MOSCOW,
June 6 (IslamOnline.net & News Agencies) - Russia's parliament
Friday, June 6, amnestied fighters and federal troops fighting the
Chechen war in a move aimed at giving peace a chance but which comes
amid a bloody wave of bombings in the Muslim republic.
President
Vladimir Putin has pinned hopes on the amnesty as a means of putting
an end to a campaign that he started as prime minister in October 1999
and the Kremlin immediately hailed the outcome, Agence France-Presse
(AFP) said.
"The
amnesty underlines the fact that the process of a political resolution
to the conflict is irreversible," said Sergei Yastrzhembsky,
Putin's top aide on Chechen affairs.
The
State Duma lower house of parliament overwhelmingly approved the
amnesty by a 352-25 vote. Only by the liberal opposition Yabloko
faction and the ultranationalist LDPR group run by Vladimir
Zhirinovsky were opposed.
"The
amnesty is a very serious instrument which should be used at the right
time," said Yabloko's Sergei Mitrokhin.
He
argued that the amnesty was a Kremlin public relations stunt that
would achieve little because the two sides were not yet even close to
approaching the negotiating table for a true political resolution to
the war.
"If
there was an active political process taking place as well, it would
be needed," he said.
"But
at the moment, there is a deadlock, escalating violence and terrorist
acts. In such a situation, the amnesty becomes a pure PR stunt."
Meanwhile
reflecting the view of Russian nationalists, Zhirinovsky called the
amnesty "shameful" and a "crime for the memory of our
soldiers."
"You
are covering the country in blood," Zhirinovsky told his fellow
lawmakers before the vote.
The
amnesty covers Chechen fighters but not Arabs who have joined the
current campaign and applies to all conflicts in the turbulent
republic over the past decade.
It
comes into effect when it is published in the government-run Rossiyskaya
Gazeta within seven days.
But
few observers believe that Chechens will give themselves up in any
large number since it would then be up to Russian courts to decide if
the amnesty should be applied and fighters who have committed serious
"crimes" are not eligible.
Human
rights groups meanwhile are outraged that the bill also protects
Russian soldiers who are accused of committing numerous violations
against civilians in the republic.
A
similar amnesty passed in December 1999 by the Russian parliament in
the heat of the war failed miserably.
Russian
state television at the time aired footage of a few dozen Chechen
fighters laying down their arms and ran interviews with generals who
said the Chechens were giving themselves up by the hundreds.
But
that amnesty failed to put an end to the fighting.

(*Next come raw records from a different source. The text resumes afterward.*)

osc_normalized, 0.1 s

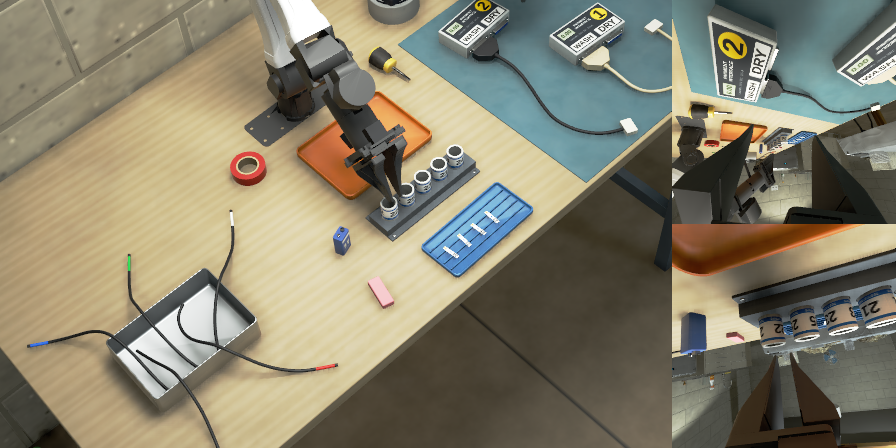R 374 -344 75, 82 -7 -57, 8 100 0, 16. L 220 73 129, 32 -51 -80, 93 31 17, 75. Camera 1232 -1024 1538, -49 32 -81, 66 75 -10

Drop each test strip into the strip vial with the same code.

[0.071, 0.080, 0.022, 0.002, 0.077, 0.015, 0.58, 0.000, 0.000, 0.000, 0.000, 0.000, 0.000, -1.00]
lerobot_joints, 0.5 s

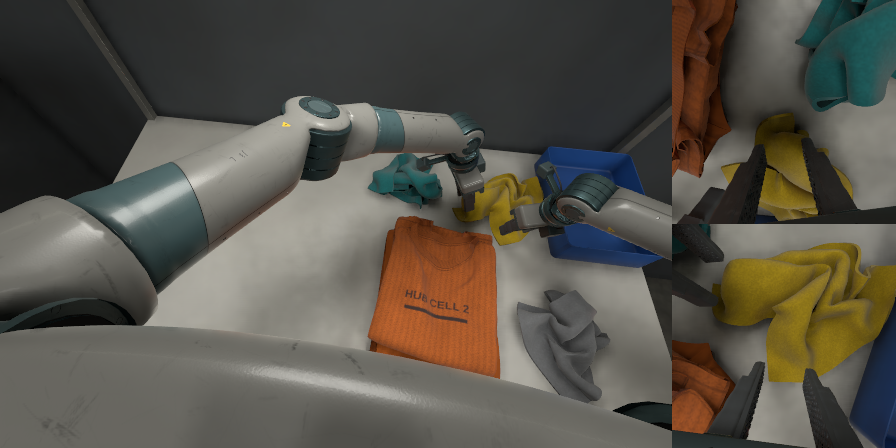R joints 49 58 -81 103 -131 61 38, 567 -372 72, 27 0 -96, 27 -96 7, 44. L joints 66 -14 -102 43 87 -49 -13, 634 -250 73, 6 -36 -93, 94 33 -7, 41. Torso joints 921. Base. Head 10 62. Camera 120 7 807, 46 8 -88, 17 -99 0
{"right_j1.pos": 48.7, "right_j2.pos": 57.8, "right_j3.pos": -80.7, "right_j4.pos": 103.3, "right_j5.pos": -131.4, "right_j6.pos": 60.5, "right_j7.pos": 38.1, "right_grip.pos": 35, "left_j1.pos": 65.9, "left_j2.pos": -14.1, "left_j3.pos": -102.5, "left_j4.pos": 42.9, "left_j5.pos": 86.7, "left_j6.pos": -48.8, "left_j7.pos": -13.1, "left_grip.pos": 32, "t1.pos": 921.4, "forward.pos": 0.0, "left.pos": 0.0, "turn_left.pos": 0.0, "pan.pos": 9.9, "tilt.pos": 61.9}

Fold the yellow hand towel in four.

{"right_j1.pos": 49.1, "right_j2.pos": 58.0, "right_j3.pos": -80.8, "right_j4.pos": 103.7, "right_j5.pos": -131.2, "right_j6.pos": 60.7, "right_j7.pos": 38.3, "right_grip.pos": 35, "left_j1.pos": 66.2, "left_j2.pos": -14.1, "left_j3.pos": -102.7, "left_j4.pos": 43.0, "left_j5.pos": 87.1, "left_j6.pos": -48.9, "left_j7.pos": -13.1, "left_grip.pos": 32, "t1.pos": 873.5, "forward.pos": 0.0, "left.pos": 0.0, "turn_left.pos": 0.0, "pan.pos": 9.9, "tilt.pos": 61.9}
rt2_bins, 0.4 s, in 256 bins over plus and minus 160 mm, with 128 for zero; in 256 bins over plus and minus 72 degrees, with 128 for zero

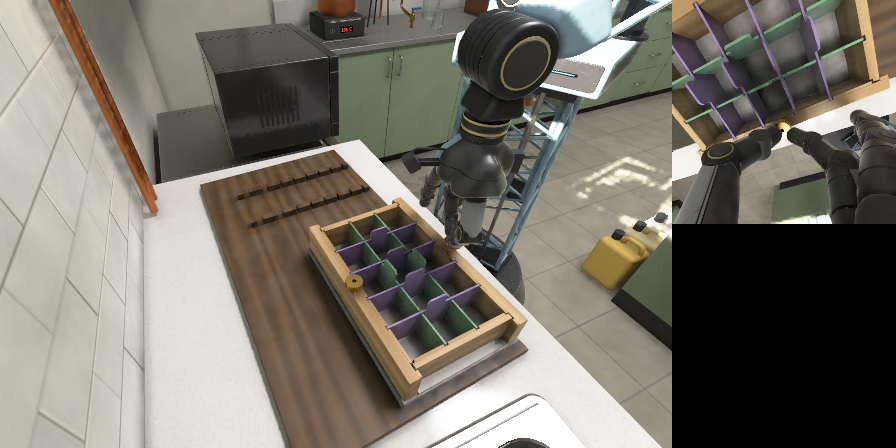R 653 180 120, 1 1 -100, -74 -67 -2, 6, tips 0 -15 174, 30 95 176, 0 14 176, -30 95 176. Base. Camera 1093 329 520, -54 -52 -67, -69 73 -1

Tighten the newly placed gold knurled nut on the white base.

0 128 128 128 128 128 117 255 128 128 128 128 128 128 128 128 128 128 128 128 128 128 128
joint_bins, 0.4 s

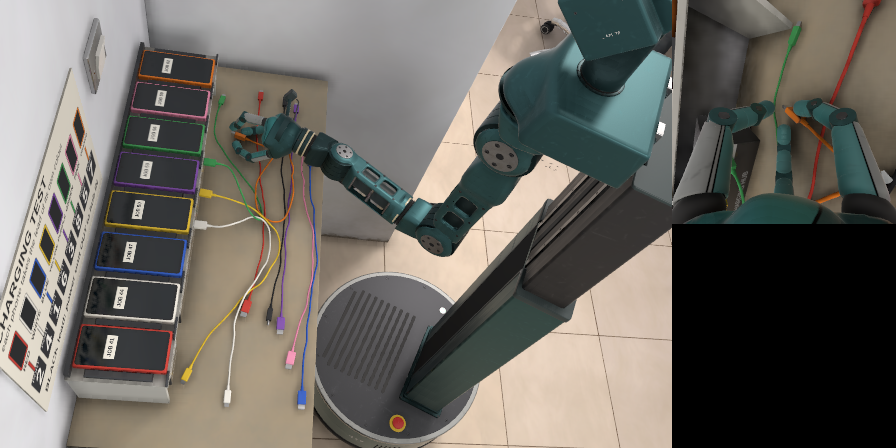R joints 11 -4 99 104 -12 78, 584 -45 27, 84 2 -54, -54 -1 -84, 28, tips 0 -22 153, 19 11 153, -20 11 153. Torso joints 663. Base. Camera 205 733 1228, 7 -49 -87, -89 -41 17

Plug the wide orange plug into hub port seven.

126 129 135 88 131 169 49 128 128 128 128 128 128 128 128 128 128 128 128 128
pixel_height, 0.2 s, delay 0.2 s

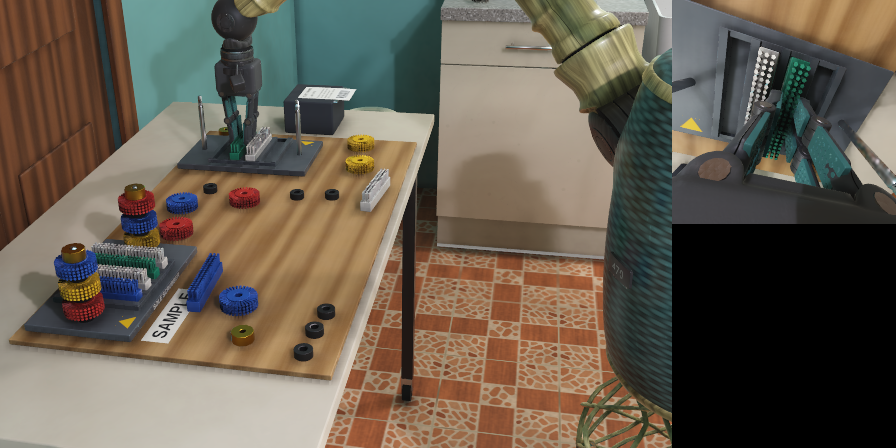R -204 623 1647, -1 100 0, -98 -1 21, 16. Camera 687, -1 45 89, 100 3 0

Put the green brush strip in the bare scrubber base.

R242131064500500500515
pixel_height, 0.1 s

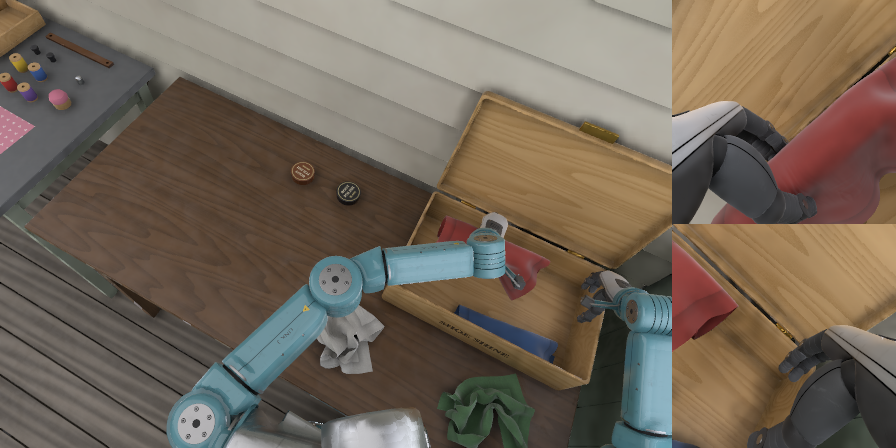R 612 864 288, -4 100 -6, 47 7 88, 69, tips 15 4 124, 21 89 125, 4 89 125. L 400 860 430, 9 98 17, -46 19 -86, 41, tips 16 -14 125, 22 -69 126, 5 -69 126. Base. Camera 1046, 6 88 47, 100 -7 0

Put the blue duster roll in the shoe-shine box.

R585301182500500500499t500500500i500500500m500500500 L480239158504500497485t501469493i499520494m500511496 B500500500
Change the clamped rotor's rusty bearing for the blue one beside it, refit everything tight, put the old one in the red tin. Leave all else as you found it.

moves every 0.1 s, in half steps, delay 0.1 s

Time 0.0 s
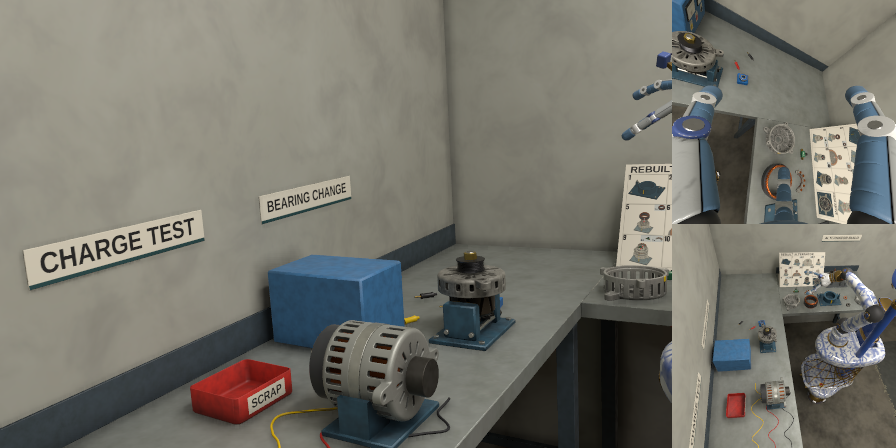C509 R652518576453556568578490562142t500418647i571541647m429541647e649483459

Some rights groups
argue that many of the Chechens who gave themselves up at the time
were never heard from again.
Putin,
who has come under international pressure to open a political dialogue
despite his support for the so-called global "war on
terror", has pinned his hopes on the current bill.
It
comes after a March 2003 constitutional referendum aimed at setting up
political institutions in Chechnya. That vote also gave the republic
limited autonomy within the Russian Federation.
But
Putin's peace efforts were shattered in recent weeks by bombings that
have claimed more than 100 lives.
Putin
has so far failed to comment in public on the latest attack Thursday
which killed 19 victims as well as the female bomber according to the
latest toll.
Dressed
in a white medical overcoat covering explosives strapped to her body,
the woman approached a red-and-white bus filled with air force
officers and civilians as it was traveling toward a Russian military
base in North Ossetia, near the Chechen border.